= Bromley equation =

Calculation involving electrolyte solutions

The Bromley equation was developed in 1973 by Leroy A. Bromley with the objective of calculating activity coefficients for aqueous electrolyte solutions whose concentrations are above the range of validity of the Debye–Hückel equation. This equation, together with Specific ion interaction theory (SIT) and Pitzer equations is important for the understanding of the behaviour of ions dissolved in natural waters such as rivers, lakes and sea-water.

==Description==
Guggenheim had proposed an extension of the Debye-Hückel equation which is the basis of SIT theory. The equation can be written, in its simplest form for a 1:1 electrolyte, MX, as
$\log \gamma_{\pm} = \frac{-A_\gamma I^{1/2}}{1+I^{1/2} }+\beta b.$
$\gamma_{\pm}$ is the mean molal activity coefficient. The first term on the right-hand side is the Debye–Hückel term, with a constant, A, and the ionic strength I. β is an interaction coefficient and b the molality of the electrolyte. As the concentration decreases so the second term becomes less important until, at very low concentrations, the Debye-Hückel equation gives a satisfactory account of the activity coefficient.

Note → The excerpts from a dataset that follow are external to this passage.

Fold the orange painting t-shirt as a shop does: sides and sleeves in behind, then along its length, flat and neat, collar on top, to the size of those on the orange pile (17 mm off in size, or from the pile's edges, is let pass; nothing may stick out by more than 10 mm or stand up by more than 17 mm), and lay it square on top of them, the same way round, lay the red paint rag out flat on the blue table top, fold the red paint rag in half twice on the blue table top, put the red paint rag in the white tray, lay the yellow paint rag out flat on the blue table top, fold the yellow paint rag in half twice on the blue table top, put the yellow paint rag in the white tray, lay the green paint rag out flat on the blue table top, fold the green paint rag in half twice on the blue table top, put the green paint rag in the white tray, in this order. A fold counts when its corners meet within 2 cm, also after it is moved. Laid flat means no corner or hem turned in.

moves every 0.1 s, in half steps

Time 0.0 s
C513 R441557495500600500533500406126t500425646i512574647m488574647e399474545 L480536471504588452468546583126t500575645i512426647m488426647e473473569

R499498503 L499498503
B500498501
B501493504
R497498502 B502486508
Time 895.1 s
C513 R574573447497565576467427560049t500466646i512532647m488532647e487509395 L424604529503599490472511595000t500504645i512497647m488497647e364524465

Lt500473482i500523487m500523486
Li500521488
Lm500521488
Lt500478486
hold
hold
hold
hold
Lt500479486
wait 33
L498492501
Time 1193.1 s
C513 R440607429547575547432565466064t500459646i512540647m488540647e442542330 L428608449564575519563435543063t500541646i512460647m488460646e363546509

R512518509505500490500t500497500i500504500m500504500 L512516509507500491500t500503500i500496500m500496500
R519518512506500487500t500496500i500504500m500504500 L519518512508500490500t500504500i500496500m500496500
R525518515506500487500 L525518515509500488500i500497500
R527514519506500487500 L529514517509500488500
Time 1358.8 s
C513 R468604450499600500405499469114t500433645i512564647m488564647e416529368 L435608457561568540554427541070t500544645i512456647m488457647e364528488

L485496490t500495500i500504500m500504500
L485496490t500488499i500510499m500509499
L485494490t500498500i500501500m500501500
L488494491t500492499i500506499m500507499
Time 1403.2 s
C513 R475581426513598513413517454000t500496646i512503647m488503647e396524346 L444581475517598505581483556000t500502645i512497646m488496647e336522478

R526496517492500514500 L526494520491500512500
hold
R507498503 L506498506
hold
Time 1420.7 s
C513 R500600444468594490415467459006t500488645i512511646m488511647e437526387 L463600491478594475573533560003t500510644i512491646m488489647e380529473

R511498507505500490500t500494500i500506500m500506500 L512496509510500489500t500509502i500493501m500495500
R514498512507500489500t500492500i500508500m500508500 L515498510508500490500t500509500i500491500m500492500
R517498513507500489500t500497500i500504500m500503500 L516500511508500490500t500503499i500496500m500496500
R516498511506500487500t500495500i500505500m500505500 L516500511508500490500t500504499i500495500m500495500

Leroy A. Bromley observed that experimental values of $\frac {1}{z_+ z_-}\log \gamma_{\pm}$ were often approximately proportional to ionic strength. Accordingly, he developed the equation, for a salt of general formula $M^{z_+}_p X^{z_-}_q$
$\log \gamma_{\pm}= \frac{-A_\gamma|z_+z_-|I^{1/2}}{1 + \rho I^{1/2}}+\frac{(0.06+0.6B|z_+z_-|)I}{\left( 1+\frac{1.5}{|z_+z_-|}I \right)^2} +BI$
At 25 °C A_{γ} is equal to 0.511 and ρ is equal to one. Bromley tabulated values of the interaction coefficient B. He noted that the equation gave satisfactory agreement with experimental data up to ionic strength of 6 molal, though with decreasing precision when extrapolating to very high ionic strength. As with other equations, it is not satisfactory when there is ion association as, for example, with divalent metal sulfates. Bromley also found that B could be expressed in terms of single-ion quantities as
$B = B_+ + B_- + \delta_+ \delta_-$
where the + subscript refers to a cation and the minus subscript refers to an anion. Bromley's equation can easily be transformed for the calculation of osmotic coefficients, and Bromley also proposed extensions to multicomponent solutions and for the effect of temperature change.

A modified version of the Bromley equation was developed and used extensively by Madariaga and co-workers. In a comparison of Bromley, SIT and Pitzer models, little difference was found in the quality of fit. The Bromley equation is essentially an empirical equation. The B parameters are relatively easy to determine. However, SIT theory, as extended by Scatchard. and Ciavatta is much more widely used.

By contrast the Pitzer equation is based on rigorous thermodynamics. The determination Pitzer parameters is more laborious. Whilst the Bromley and SIT approaches are based on pair-wise interactions between oppositely charged ions, the Pitzer approach also allows for interactions between three ions. These equations are important for the understanding of the behaviour of ions in natural waters such as rivers, lakes and sea-water.

For some complex electrolytes, Ge et al. obtained the new set of Bromley parameters using up-to-date measured or critically reviewed osmotic coefficient or activity coefficient data.